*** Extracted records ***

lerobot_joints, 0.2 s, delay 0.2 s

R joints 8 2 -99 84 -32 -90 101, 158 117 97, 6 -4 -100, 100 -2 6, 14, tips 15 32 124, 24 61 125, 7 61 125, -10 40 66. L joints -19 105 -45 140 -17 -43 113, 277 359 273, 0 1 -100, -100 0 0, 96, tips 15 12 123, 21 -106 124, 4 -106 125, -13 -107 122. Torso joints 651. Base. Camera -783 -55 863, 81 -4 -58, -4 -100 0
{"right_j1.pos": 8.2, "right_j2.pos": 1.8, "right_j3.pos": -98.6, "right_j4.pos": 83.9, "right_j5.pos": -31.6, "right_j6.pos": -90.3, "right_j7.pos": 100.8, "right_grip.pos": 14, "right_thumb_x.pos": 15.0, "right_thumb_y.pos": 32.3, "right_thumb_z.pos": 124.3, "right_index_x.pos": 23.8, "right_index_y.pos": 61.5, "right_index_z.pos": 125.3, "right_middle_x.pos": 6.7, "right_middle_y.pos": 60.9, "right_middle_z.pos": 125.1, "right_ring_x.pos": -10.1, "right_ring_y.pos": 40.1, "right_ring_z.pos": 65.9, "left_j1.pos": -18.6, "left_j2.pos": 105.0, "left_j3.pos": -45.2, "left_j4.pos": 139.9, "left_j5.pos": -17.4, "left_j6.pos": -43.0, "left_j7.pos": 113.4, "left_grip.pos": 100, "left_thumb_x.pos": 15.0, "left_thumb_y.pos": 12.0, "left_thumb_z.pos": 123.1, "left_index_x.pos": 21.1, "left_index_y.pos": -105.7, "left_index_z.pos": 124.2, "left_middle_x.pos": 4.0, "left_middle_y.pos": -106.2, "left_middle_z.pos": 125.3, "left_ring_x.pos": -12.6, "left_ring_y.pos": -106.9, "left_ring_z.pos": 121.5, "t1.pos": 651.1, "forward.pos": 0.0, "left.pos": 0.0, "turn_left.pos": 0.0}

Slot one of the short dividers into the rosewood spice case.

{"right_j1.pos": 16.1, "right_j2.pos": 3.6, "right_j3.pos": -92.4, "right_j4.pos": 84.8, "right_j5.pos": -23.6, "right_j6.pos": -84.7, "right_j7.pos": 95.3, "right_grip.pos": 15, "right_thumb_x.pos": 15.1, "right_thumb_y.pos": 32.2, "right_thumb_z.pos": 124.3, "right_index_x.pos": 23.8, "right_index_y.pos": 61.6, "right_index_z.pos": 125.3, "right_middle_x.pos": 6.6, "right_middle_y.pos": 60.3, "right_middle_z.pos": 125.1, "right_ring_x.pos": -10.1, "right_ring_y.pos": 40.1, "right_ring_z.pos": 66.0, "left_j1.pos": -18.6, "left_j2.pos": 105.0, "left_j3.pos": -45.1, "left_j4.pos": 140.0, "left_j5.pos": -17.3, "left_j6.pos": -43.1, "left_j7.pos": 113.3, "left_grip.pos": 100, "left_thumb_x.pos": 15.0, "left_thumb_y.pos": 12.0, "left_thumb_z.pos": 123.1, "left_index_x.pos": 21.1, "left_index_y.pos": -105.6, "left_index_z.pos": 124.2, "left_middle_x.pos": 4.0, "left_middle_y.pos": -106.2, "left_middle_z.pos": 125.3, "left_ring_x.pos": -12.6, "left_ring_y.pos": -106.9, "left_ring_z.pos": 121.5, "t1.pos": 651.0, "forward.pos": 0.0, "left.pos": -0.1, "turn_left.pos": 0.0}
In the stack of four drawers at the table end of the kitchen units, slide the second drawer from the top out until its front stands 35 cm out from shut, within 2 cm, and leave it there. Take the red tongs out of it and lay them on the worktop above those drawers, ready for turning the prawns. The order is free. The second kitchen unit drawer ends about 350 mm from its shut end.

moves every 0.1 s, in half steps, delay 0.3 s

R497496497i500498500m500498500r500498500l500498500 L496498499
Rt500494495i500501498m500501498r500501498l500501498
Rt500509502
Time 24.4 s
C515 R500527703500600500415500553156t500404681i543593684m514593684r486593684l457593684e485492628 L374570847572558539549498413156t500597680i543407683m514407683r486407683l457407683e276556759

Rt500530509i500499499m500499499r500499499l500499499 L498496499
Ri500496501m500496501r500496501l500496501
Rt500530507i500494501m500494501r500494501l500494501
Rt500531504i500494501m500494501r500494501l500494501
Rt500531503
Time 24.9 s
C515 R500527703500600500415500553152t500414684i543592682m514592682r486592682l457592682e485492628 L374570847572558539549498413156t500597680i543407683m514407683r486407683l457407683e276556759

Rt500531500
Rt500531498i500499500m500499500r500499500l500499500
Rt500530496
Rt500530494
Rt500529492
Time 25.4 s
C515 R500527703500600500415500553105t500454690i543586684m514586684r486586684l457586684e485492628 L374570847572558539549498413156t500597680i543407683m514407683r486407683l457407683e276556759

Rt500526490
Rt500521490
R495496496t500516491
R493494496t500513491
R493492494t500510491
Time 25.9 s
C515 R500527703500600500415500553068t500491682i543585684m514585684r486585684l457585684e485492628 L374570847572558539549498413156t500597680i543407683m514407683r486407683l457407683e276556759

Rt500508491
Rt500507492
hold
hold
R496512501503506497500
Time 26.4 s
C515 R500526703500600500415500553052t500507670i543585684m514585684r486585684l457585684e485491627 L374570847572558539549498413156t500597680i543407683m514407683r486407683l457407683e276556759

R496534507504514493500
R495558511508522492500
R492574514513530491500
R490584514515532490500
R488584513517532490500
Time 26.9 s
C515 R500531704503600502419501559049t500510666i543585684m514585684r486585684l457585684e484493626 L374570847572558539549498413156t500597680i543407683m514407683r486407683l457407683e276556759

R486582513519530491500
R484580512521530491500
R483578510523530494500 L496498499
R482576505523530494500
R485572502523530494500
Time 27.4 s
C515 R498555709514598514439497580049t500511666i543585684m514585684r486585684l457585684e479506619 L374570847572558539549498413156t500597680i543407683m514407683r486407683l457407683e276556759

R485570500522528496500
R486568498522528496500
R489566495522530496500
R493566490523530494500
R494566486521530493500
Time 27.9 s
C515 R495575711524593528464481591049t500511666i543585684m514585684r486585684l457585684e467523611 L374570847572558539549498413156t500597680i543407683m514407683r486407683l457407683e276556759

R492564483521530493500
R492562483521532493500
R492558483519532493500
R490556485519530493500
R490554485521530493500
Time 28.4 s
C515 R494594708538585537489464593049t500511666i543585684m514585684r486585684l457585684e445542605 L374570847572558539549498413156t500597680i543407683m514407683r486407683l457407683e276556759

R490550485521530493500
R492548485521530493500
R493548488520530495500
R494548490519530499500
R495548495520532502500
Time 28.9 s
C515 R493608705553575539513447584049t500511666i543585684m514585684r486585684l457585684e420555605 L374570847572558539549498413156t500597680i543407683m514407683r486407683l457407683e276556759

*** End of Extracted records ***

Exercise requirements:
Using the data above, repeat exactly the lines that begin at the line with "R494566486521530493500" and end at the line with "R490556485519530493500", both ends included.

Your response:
R494566486521530493500
Time 27.9 s
C515 R495575711524593528464481591049t500511666i543585684m514585684r486585684l457585684e467523611 L374570847572558539549498413156t500597680i543407683m514407683r486407683l457407683e276556759

R492564483521530493500
R492562483521532493500
R492558483519532493500
R490556485519530493500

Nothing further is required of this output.